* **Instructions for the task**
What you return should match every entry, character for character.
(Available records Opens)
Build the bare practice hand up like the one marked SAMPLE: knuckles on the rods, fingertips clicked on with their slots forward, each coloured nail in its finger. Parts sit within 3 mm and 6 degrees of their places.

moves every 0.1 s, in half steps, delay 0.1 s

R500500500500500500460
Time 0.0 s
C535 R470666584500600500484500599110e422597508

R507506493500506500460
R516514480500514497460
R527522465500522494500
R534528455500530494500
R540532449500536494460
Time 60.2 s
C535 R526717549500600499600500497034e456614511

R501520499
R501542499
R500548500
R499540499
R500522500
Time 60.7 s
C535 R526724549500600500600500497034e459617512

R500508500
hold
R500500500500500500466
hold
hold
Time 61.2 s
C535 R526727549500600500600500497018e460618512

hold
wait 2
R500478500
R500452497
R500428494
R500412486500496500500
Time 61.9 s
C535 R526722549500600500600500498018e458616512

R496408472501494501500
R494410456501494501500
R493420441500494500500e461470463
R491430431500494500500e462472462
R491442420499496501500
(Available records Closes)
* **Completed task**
Build the bare practice hand up like the one marked SAMPLE: knuckles on the rods, fingertips clicked on with their slots forward, each coloured nail in its finger. Parts sit within 3 mm and 6 degrees of their places.

moves every 0.1 s, in half steps, delay 0.1 s

R500500500500500500460
Time 0.0 s
C535 R470666584500600500484500599110e422597508

R507506493500506500460
R516514480500514497460
R527522465500522494500
R534528455500530494500
R540532449500536494460
Time 60.2 s
C535 R526717549500600499600500497034e456614511

R501520499
R501542499
R500548500
R499540499
R500522500
Time 60.7 s
C535 R526724549500600500600500497034e459617512

R500508500
hold
R500500500500500500466
hold
hold
Time 61.2 s
C535 R526727549500600500600500497018e460618512

hold
wait 2
R500478500
R500452497
R500428494
R500412486500496500500
Time 61.9 s
C535 R526722549500600500600500498018e458616512

R496408472501494501500
R494410456501494501500
R493420441500494500500e461470463
R491430431500494500500e462472462
R491442420499496501500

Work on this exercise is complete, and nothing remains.